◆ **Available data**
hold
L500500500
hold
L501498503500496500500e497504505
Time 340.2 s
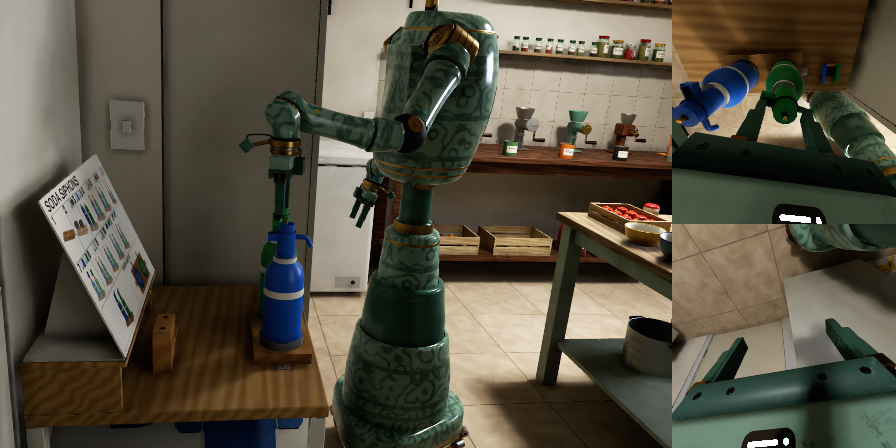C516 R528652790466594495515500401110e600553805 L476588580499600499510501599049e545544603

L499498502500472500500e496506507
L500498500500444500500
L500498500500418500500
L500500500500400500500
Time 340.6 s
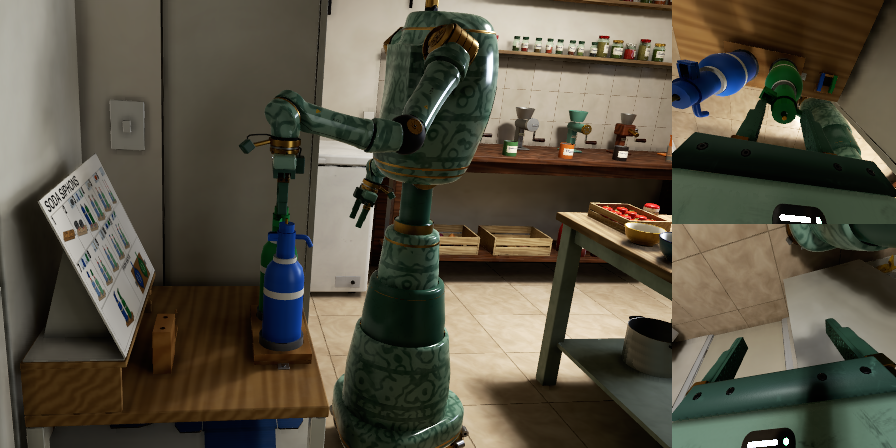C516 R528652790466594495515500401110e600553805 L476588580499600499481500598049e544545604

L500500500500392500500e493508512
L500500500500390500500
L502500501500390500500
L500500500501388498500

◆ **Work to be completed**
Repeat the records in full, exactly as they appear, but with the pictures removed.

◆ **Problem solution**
hold
L500500500
hold
L501498503500496500500e497504505
Time 340.2 s
C516 R528652790466594495515500401110e600553805 L476588580499600499510501599049e545544603

L499498502500472500500e496506507
L500498500500444500500
L500498500500418500500
L500500500500400500500
Time 340.6 s
C516 R528652790466594495515500401110e600553805 L476588580499600499481500598049e544545604

L500500500500392500500e493508512
L500500500500390500500
L502500501500390500500
L500500500501388498500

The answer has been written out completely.